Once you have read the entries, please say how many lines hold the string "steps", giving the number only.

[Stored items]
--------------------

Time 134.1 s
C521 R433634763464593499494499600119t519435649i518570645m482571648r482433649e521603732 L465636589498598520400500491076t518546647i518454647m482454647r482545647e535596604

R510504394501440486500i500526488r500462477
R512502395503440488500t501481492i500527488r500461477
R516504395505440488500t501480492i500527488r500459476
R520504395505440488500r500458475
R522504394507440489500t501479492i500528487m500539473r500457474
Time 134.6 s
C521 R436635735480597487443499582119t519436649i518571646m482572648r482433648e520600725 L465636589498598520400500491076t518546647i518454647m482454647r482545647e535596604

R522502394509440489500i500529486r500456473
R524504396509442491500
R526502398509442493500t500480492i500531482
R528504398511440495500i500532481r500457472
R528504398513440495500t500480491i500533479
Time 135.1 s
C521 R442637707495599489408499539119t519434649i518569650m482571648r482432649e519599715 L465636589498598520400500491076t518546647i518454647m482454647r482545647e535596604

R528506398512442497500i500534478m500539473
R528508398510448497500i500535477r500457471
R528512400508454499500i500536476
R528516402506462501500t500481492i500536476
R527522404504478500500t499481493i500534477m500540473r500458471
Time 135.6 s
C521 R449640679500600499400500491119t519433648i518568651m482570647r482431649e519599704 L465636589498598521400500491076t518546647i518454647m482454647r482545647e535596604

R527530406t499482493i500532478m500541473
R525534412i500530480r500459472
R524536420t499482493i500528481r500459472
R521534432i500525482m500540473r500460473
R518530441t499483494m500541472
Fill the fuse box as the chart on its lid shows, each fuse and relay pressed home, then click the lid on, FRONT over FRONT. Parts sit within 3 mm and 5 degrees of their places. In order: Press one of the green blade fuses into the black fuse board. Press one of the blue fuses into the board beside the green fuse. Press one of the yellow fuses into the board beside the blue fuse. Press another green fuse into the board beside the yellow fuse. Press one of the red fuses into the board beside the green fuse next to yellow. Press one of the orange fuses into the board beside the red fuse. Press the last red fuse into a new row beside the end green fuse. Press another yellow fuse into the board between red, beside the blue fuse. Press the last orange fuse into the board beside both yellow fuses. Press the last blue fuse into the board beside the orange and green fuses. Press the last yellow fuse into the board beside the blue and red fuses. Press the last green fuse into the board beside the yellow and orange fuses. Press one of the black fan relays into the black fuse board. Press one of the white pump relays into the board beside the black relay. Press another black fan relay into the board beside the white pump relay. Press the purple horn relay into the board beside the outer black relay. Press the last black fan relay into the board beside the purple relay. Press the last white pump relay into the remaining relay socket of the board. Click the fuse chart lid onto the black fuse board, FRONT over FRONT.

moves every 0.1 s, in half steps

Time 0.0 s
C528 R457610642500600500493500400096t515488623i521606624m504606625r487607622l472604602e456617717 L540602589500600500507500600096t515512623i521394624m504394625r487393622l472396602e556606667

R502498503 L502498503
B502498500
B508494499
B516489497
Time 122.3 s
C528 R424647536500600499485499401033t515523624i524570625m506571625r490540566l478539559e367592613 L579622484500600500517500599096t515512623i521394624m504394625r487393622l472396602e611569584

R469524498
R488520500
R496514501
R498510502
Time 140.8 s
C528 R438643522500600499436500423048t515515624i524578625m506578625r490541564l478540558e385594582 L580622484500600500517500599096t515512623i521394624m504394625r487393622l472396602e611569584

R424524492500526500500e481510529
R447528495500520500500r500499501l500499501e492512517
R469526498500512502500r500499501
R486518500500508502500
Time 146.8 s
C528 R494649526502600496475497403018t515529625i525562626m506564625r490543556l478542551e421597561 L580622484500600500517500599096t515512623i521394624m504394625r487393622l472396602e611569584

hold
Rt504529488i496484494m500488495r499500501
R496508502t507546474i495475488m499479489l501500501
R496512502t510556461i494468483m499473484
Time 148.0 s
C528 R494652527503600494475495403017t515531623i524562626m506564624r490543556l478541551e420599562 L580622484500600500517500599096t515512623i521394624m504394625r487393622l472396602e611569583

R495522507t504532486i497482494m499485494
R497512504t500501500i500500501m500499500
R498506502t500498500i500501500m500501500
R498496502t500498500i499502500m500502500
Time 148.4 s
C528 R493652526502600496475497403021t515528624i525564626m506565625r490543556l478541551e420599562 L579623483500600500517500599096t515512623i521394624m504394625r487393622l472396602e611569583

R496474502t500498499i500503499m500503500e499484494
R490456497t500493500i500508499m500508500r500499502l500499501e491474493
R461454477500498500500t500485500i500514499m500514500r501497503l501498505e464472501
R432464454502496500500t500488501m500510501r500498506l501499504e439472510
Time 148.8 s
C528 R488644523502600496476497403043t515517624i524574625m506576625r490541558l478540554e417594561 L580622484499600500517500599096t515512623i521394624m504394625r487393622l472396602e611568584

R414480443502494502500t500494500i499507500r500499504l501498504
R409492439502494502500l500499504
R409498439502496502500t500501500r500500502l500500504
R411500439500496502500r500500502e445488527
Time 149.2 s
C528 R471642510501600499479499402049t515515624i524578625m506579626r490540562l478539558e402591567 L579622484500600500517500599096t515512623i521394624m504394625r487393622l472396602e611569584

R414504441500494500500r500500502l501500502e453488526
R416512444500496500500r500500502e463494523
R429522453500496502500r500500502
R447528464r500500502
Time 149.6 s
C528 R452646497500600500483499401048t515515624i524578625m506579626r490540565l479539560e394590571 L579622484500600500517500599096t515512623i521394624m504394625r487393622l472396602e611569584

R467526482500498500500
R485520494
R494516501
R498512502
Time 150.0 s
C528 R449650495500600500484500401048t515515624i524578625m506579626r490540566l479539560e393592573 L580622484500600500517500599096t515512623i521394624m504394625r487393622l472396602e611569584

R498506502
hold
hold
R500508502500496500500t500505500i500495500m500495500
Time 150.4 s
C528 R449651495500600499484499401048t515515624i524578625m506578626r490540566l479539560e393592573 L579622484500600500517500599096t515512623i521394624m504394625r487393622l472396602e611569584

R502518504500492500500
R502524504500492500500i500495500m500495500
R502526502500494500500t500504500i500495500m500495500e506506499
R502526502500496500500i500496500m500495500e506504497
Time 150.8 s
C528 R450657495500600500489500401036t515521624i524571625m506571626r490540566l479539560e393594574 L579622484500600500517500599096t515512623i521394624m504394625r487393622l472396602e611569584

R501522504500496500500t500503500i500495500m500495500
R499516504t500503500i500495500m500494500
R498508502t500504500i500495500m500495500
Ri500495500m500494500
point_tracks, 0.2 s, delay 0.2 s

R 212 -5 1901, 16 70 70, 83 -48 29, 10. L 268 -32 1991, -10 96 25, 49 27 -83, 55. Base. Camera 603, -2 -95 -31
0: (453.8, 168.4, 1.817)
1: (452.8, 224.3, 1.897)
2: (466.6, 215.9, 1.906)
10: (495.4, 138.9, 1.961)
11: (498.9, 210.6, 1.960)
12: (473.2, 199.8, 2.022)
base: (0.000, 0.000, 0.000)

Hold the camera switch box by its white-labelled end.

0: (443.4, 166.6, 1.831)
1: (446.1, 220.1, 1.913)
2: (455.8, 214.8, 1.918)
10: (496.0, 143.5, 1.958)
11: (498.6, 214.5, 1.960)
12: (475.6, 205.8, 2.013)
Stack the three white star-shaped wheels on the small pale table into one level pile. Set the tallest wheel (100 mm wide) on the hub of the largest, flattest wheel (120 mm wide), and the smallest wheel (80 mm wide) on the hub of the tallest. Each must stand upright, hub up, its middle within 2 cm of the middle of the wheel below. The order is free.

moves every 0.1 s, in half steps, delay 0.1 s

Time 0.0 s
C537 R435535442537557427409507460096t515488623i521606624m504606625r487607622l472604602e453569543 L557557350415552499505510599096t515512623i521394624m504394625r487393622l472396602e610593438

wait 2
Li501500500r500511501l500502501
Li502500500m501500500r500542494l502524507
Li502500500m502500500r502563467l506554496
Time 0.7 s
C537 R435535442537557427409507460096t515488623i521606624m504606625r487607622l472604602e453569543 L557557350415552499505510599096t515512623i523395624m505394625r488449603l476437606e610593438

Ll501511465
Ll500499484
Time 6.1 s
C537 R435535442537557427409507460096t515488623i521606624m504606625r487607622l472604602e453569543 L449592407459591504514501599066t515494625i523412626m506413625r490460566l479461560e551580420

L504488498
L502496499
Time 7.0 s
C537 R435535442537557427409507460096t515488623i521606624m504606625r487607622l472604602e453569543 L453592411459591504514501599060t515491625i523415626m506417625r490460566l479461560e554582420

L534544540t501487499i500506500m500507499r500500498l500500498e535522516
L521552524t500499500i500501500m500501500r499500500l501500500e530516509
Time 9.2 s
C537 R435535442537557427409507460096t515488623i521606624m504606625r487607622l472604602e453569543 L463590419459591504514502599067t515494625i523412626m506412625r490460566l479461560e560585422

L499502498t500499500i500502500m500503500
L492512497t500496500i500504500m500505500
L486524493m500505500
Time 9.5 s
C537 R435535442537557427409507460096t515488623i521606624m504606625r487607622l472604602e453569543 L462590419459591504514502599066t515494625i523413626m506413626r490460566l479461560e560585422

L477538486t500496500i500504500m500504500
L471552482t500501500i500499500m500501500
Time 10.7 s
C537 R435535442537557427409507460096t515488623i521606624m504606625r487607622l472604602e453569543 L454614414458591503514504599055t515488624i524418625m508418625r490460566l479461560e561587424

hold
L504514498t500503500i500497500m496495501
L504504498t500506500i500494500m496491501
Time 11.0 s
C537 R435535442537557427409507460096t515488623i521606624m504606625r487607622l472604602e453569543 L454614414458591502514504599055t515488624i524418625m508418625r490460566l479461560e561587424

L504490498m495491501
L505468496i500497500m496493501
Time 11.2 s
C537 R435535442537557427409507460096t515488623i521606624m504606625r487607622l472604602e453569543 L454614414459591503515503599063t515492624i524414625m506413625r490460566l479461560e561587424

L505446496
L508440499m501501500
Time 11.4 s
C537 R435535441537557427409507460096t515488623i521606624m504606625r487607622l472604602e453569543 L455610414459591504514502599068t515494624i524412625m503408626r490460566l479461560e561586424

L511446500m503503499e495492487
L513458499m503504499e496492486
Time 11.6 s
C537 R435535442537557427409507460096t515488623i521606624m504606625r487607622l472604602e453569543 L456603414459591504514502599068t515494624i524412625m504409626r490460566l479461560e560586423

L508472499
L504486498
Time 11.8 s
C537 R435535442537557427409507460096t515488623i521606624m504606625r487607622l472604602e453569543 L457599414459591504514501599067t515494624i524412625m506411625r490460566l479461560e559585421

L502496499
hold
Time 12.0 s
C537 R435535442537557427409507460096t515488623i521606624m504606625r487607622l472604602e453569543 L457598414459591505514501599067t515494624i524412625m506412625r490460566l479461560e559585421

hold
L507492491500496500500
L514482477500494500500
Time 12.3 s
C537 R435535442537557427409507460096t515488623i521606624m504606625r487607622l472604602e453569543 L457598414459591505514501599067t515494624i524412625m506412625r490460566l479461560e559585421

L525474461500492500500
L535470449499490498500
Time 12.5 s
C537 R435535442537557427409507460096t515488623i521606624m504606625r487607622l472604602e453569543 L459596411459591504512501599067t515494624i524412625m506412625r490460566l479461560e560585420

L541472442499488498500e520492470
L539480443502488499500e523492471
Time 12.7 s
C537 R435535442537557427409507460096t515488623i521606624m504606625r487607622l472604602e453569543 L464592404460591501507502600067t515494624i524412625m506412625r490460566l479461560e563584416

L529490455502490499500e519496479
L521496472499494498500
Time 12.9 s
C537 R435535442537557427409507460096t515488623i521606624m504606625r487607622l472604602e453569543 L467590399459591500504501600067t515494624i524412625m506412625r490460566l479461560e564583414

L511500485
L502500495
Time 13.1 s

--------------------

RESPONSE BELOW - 2